It’s been clear that Inspire Brands has been gunning to be a major industry player since the moment the company was created with the combination of Arby’s and Buffalo Wild Wings back in 2018.
It has made deal upon deal since then, bringing in Sonic Drive-Ins and Jimmy John’s to the fold.
But its play for Dunkin’ Brands, acknowledged on Sunday, would be by far its biggest, a deal likely valued at more than $9 billion that would be the industry’s biggest in six years, when Burger King bought Tim Hortons in a bold $11 billion acquisition.
In the process, Inspire—much like Burger King in 2014—would vault itself into a stratosphere occupied by remarkably few companies: McDonald’s, Starbucks, Yum Brands and the company Burger King created in 2014, Restaurant Brands International.
In 2019, the Inspire Brands concepts, along with Dunkin’ and Baskin-Robbins, generated $27 billion in global system sales.
By comparison, RBI’s concepts, including Popeyes Louisiana Kitchen, generated $34 billion and Starbucks $37.3 billion. Yum Brands is a $53 billion behemoth, and McDonald’s just crossed the $100 billion mark.
But that’s as much of an indication of how U.S.-heavy the Inspire concepts are. In the U.S., the Inspire concepts combined generated more system sales than any other company outside of McDonald’s.
That likely suggests a long runway of growth for the company. Even Dunkin’, a top 10 chain and one of the industry’s best-known brands, has considerable growth potential, with a modest presence outside the U.S. and considerable white space in its home country.
At least in theory that gives the company some long-term expansion potential—which would help explain Inspire’s willingness to stomach an acquisition in which the company is trading at peak.
All in all, it would be an impressive feat for Paul Brown, the CEO of Inspire who saw the need for restaurant industry consolidation going forward.

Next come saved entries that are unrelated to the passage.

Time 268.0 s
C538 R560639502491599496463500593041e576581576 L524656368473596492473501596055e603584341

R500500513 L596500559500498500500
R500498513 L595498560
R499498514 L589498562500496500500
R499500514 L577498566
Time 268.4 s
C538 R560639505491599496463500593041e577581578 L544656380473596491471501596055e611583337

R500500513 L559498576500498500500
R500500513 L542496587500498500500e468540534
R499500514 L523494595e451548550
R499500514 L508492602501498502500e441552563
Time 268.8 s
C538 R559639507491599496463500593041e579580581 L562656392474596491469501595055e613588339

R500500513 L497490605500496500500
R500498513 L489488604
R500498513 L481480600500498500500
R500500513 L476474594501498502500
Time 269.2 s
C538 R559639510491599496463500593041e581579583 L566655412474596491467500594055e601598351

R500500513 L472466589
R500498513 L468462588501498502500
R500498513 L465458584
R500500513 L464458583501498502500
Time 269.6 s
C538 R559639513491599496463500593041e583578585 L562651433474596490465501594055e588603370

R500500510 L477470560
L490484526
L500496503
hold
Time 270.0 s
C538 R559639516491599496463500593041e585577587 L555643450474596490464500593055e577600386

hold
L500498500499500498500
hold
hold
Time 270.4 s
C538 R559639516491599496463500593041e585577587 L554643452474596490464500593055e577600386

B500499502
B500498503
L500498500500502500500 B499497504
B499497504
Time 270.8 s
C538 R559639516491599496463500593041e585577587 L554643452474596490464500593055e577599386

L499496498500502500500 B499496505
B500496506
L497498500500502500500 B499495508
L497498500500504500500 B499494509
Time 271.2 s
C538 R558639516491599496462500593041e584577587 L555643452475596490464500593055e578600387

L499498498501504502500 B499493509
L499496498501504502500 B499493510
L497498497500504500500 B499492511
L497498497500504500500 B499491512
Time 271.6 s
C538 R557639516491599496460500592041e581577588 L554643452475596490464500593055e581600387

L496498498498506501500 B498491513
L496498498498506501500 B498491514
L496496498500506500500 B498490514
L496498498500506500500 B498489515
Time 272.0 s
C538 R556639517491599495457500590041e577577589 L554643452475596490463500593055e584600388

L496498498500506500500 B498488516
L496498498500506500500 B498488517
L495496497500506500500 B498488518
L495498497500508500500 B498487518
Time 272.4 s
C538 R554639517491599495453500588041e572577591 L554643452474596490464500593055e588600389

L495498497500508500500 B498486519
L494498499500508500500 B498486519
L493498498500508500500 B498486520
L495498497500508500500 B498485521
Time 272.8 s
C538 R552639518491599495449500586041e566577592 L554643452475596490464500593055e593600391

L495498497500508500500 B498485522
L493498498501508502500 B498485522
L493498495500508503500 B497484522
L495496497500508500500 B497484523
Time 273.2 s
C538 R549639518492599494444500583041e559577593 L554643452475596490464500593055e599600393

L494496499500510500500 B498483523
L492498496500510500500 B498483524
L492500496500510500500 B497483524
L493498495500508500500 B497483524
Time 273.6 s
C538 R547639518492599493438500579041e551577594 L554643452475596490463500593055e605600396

Brown came to Arby’s from the hotel industry, which went through a massive consolidation wave in the 1990s after technology upended the business model and made it vital for companies to get economies of scale—so they could better adapt and compete.
The restaurant industry is facing much of the same challenge: The influx of technology is changing the nature of what it means to be a restaurant. But chains are vastly better equipped to add mobile ordering and artificial intelligence than independents.
The pandemic has only intensified this competitive barrier: Large companies are easily outperforming small chains and independents. That likely means restaurant companies will need to continue pushing consolidation in the coming years. The pandemic didn’t change that—if anything it made it more important.
Of course, the deal could theoretically fall through and none of this means anything. But we certainly expect more acquisitions and strategic combinations in the coming months. Maybe one or two of them will be big deals like this one.